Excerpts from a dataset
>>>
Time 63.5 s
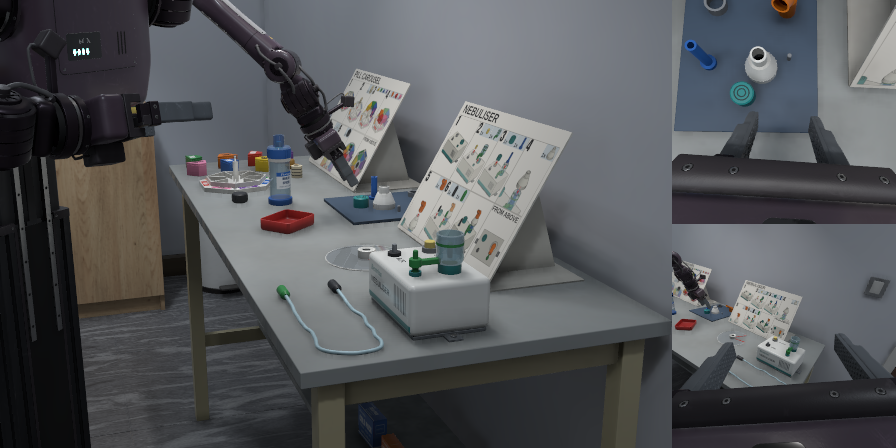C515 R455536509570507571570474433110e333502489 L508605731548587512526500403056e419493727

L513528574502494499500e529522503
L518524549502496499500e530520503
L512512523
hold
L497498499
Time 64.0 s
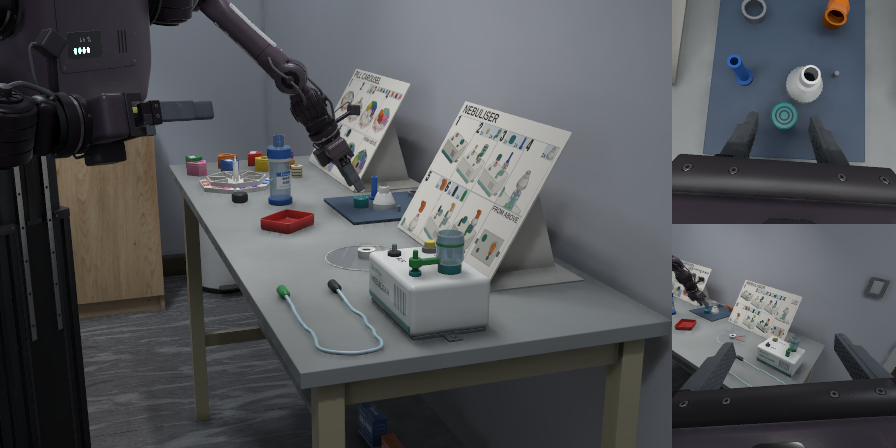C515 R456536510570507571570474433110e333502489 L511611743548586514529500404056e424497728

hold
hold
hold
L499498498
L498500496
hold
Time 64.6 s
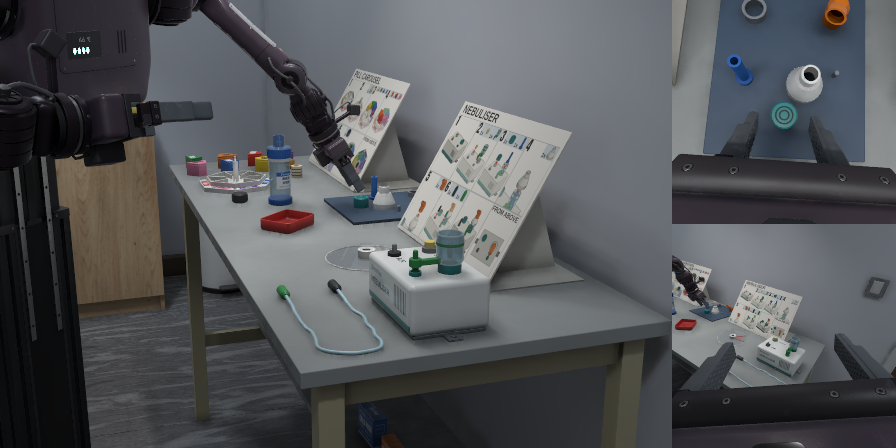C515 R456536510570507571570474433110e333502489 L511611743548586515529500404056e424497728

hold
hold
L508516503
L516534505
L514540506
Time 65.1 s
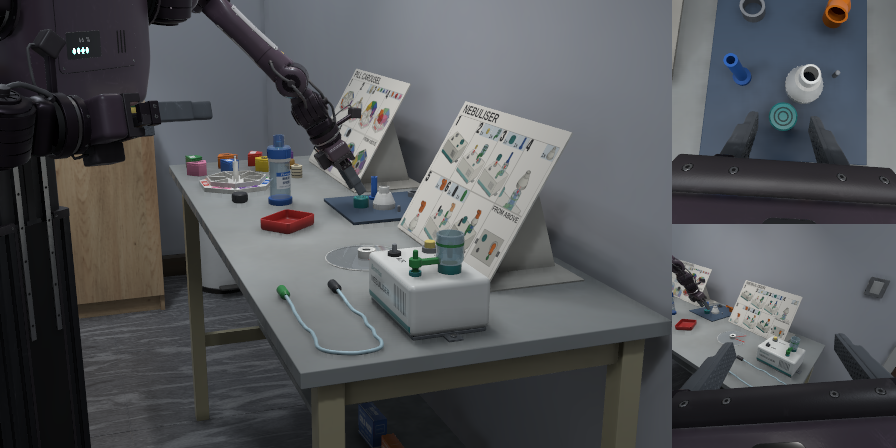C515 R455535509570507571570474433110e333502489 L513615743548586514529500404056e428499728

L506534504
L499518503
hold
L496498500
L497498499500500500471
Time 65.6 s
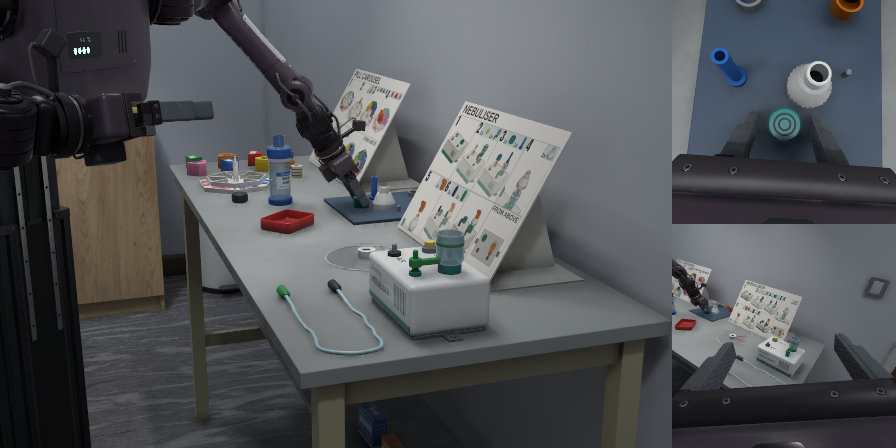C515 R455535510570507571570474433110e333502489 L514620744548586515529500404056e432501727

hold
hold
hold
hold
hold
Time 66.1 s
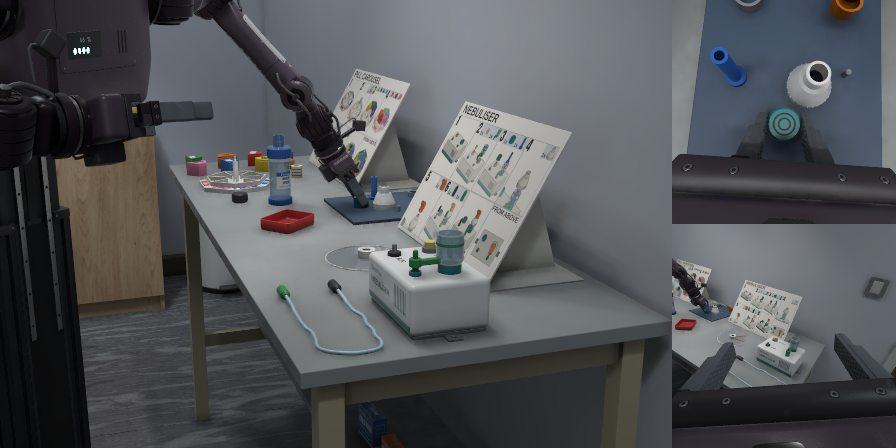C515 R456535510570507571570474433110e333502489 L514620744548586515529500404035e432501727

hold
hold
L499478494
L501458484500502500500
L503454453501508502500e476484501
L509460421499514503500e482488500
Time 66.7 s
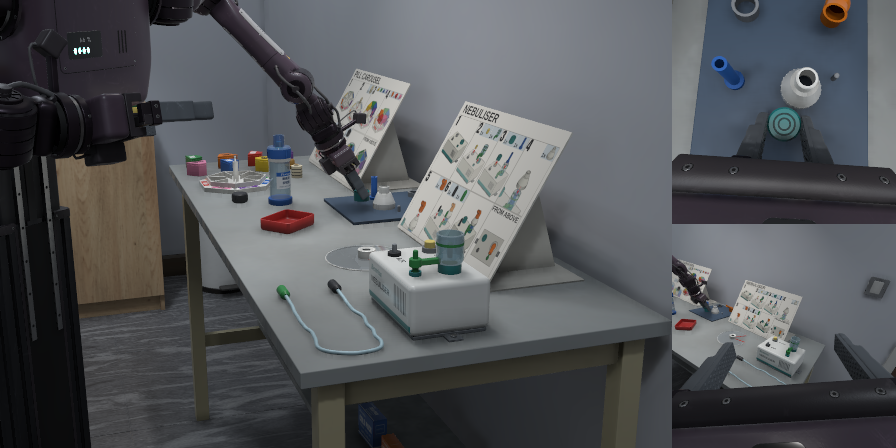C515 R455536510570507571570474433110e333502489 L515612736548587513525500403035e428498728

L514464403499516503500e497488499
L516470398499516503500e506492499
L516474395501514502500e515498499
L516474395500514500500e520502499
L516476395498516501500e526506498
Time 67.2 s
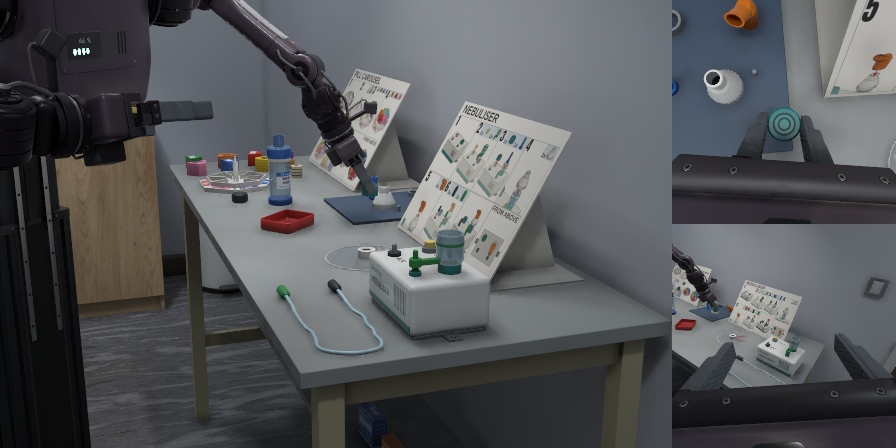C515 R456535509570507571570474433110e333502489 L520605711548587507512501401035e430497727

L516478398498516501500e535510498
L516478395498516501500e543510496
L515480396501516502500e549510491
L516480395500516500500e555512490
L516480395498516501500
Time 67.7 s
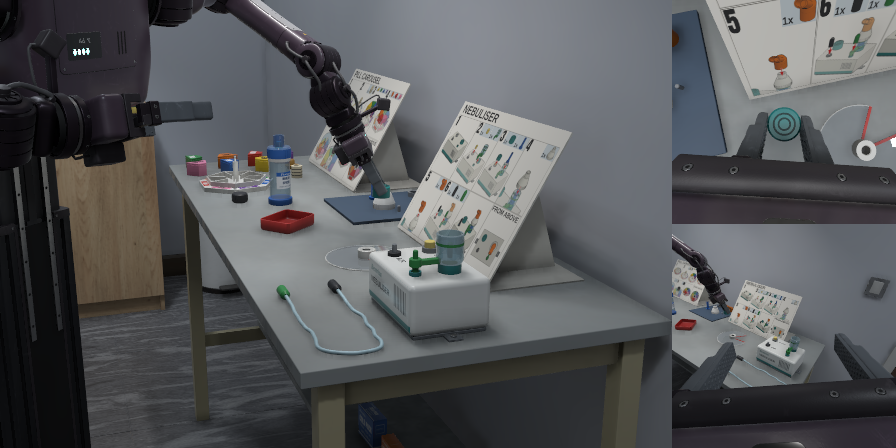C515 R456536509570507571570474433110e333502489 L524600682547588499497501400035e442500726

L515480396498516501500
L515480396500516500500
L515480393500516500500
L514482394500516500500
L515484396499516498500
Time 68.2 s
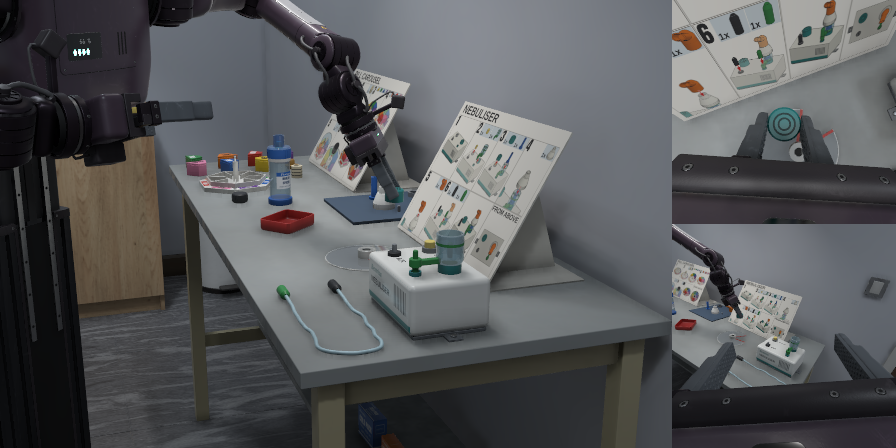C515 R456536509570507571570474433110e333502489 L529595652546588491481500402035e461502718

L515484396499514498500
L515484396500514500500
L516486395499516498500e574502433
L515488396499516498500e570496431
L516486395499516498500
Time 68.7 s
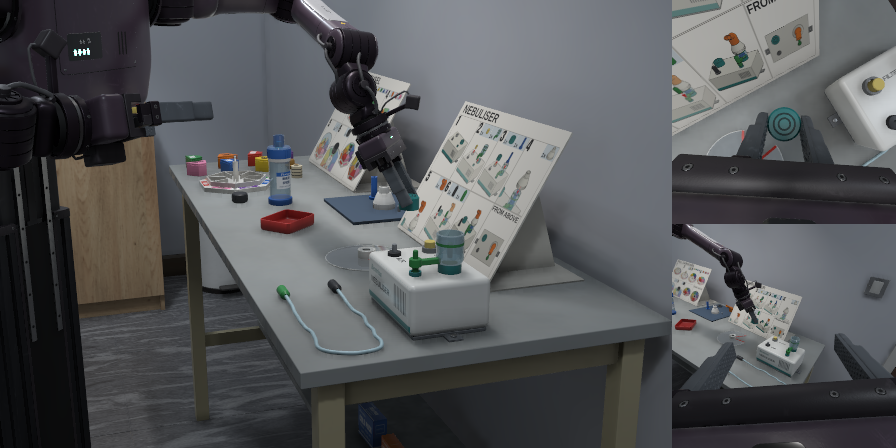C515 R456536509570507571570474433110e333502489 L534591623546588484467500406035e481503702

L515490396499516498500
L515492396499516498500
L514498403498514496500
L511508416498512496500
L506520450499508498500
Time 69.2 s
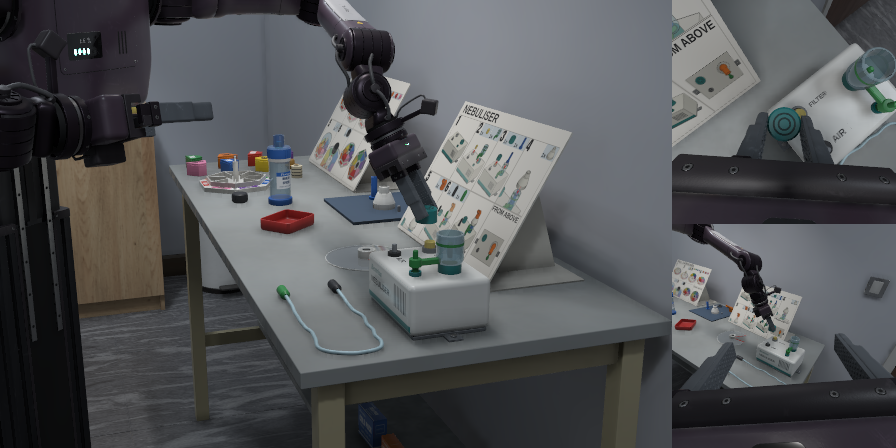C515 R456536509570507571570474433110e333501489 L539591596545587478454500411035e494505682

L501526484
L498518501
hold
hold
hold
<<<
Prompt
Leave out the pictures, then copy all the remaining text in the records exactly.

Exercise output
Time 63.5 s
C515 R455536509570507571570474433110e333502489 L508605731548587512526500403056e419493727

L513528574502494499500e529522503
L518524549502496499500e530520503
L512512523
hold
L497498499
Time 64.0 s
C515 R456536510570507571570474433110e333502489 L511611743548586514529500404056e424497728

hold
hold
hold
L499498498
L498500496
hold
Time 64.6 s
C515 R456536510570507571570474433110e333502489 L511611743548586515529500404056e424497728

hold
hold
L508516503
L516534505
L514540506
Time 65.1 s
C515 R455535509570507571570474433110e333502489 L513615743548586514529500404056e428499728

L506534504
L499518503
hold
L496498500
L497498499500500500471
Time 65.6 s
C515 R455535510570507571570474433110e333502489 L514620744548586515529500404056e432501727

hold
hold
hold
hold
hold
Time 66.1 s
C515 R456535510570507571570474433110e333502489 L514620744548586515529500404035e432501727

hold
hold
L499478494
L501458484500502500500
L503454453501508502500e476484501
L509460421499514503500e482488500
Time 66.7 s
C515 R455536510570507571570474433110e333502489 L515612736548587513525500403035e428498728

L514464403499516503500e497488499
L516470398499516503500e506492499
L516474395501514502500e515498499
L516474395500514500500e520502499
L516476395498516501500e526506498
Time 67.2 s
C515 R456535509570507571570474433110e333502489 L520605711548587507512501401035e430497727

L516478398498516501500e535510498
L516478395498516501500e543510496
L515480396501516502500e549510491
L516480395500516500500e555512490
L516480395498516501500
Time 67.7 s
C515 R456536509570507571570474433110e333502489 L524600682547588499497501400035e442500726

L515480396498516501500
L515480396500516500500
L515480393500516500500
L514482394500516500500
L515484396499516498500
Time 68.2 s
C515 R456536509570507571570474433110e333502489 L529595652546588491481500402035e461502718

L515484396499514498500
L515484396500514500500
L516486395499516498500e574502433
L515488396499516498500e570496431
L516486395499516498500
Time 68.7 s
C515 R456536509570507571570474433110e333502489 L534591623546588484467500406035e481503702

L515490396499516498500
L515492396499516498500
L514498403498514496500
L511508416498512496500
L506520450499508498500
Time 69.2 s
C515 R456536509570507571570474433110e333501489 L539591596545587478454500411035e494505682

L501526484
L498518501
hold
hold
hold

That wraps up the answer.